I opened my eyes as wide as I could. “Why, of course, Your Majesty. What was I thinking? I will go and do this right away, just please don’t look at me.”
“Kate, get in the car.”
“Maybe you should growl dramatically. I don’t think I’m intimidated enough.”
“I will put you in the car.”
“No, you won’t. First, it took both of us to kill that thing, and if it reinvents itself again, it will take both of us again. I’m not leaving you alone with it. Second, if you try to physically carry me to the car, I will resist and bleed more. Third, you can possibly stuff me in the car against my will, but you can’t make me drive.”
He snarled. “Argh! Why don’t you ever do anything I ask you to?”

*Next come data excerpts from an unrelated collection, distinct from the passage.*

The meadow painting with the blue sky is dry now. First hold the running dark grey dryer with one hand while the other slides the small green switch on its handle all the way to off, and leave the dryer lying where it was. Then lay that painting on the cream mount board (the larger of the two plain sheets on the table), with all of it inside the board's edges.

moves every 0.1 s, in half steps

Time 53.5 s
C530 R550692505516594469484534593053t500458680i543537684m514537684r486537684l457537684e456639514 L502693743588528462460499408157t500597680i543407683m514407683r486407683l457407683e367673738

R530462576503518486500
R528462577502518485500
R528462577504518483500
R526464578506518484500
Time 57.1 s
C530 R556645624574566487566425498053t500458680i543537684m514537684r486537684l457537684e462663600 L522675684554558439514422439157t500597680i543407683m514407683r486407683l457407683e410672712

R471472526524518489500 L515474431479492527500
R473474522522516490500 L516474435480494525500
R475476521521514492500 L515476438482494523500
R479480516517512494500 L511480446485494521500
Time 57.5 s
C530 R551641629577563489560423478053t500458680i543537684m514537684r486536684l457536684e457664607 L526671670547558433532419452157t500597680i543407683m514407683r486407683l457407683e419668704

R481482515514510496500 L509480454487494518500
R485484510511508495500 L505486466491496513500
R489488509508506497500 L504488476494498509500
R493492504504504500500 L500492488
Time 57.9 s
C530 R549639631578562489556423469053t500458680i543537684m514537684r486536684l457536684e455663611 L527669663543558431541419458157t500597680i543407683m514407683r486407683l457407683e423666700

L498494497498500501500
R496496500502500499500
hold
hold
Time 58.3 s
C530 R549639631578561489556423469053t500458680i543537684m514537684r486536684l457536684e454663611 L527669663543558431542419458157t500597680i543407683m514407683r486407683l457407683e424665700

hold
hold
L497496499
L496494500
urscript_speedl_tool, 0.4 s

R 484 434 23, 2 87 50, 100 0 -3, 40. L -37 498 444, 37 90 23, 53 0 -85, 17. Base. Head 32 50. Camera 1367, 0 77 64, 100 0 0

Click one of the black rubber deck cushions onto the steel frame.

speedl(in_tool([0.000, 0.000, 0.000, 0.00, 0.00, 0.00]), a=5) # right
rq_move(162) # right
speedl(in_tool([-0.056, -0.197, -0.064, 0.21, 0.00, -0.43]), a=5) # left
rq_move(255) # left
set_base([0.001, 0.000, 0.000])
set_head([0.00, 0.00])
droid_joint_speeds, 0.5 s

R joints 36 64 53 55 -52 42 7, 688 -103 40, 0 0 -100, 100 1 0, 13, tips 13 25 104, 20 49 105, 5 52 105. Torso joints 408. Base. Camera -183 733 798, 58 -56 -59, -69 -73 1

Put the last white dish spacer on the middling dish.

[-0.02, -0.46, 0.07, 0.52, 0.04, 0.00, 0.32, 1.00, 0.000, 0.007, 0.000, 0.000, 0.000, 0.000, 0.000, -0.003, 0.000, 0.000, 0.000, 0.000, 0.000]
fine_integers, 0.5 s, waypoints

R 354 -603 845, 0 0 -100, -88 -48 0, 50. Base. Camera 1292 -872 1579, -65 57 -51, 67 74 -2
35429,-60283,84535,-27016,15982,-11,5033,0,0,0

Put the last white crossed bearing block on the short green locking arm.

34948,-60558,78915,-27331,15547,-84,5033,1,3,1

“Because you don’t ask. You tell me.”
We glared at each other.
“I’m not going to the hospital because of a shallow cut.” And possibly a sprained shoulder, a few gashes to my legs, and a bruised right side. “It could be worse. I could’ve hit a brick wall instead of a nice, fragile old fence . . .”
He held up his hand. “I’m going to get a medkit out of the car.”
I didn’t even know any medmages besides Doolittle, who worked for the Pack. The woman who used to patch me up before I met Curran had moved away. I’d have to figure this out before long. In our line of work, access to a good medmage was paramount.
His Grumpiness returned with the medkit. I pulled my turtleneck up, trying not to wince, and turned my back to him.
Silence.
“It’s not that bad.”
His hands brushed my skin, warm and careful. The cold saline solution washed over the cut and I shivered.
“What about this?” Curran’s fingers touched the aching spot on my left side.
“That’s from the ghouls the other night. I’ll chant over it once you’re done cleaning. It will heal itself.”
Cold wind touched my wet back, making my teeth dance. Thanks, weather. Screw you, too.
“The rationale is, since we killed it once, we could probably kill it again. This is a residential neighborhood. We are going to do the right thing and watch over it.”
“This is a dumb law,” Curran said. “It’s easier to just not get involved.”
I grinned. “Aha! Now you are catching on. Welcome to human society, Your Majesty.”
“Kate. Chant.”
Ten minutes later he decided the wound had closed enough to put a bandage over it. I pulled my turtleneck over my back. Unfortunately while it was rolled up, it had time to cool and now it felt like ice on my skin. Being covered in ichor didn’t help. Curran sat next to me.
“Shoulder,” I told him. He took his shirt off, displaying the world’s best chest to the wind. I clamped the first insect hair sticking out of him with my pliers. It was about the size of a thin metal skewer. “Ready?”
“Do it.”
I ripped the hair out. It was ten inches long.
He made a short gritty noise. It had to have hurt like hell. I wiped the blood off his shoulder with gauze. “Four more.”
“No time like the present.”
I managed all four in under a minute. The less he hurt, the better. Curran put his shirt back on and pulled me close. His eyes were dark. Whatever he was thinking wasn’t good.
“You okay?” I asked.
“Yeah.”
I had a feeling he was thinking that if he were still the Beast Lord, by now he would’ve had a team of shapeshifters standing guard over the corpse while he drove me to the Keep, where Doolittle would put me back on my feet.
“Being a human isn’t that bad, is it?” I asked.
“You remember the Savells? The house across the street from us?”
Heather Savell was a thorn in my side. The area didn’t have a homeowners’ association, but Heather very much wanted to have one. In her head, she pretended the HOA was real and she was its president. She took those imaginary powers and responsibilities very seriously. “Sure.”
“They sprinkled cayenne pepper around the border of their lawn.”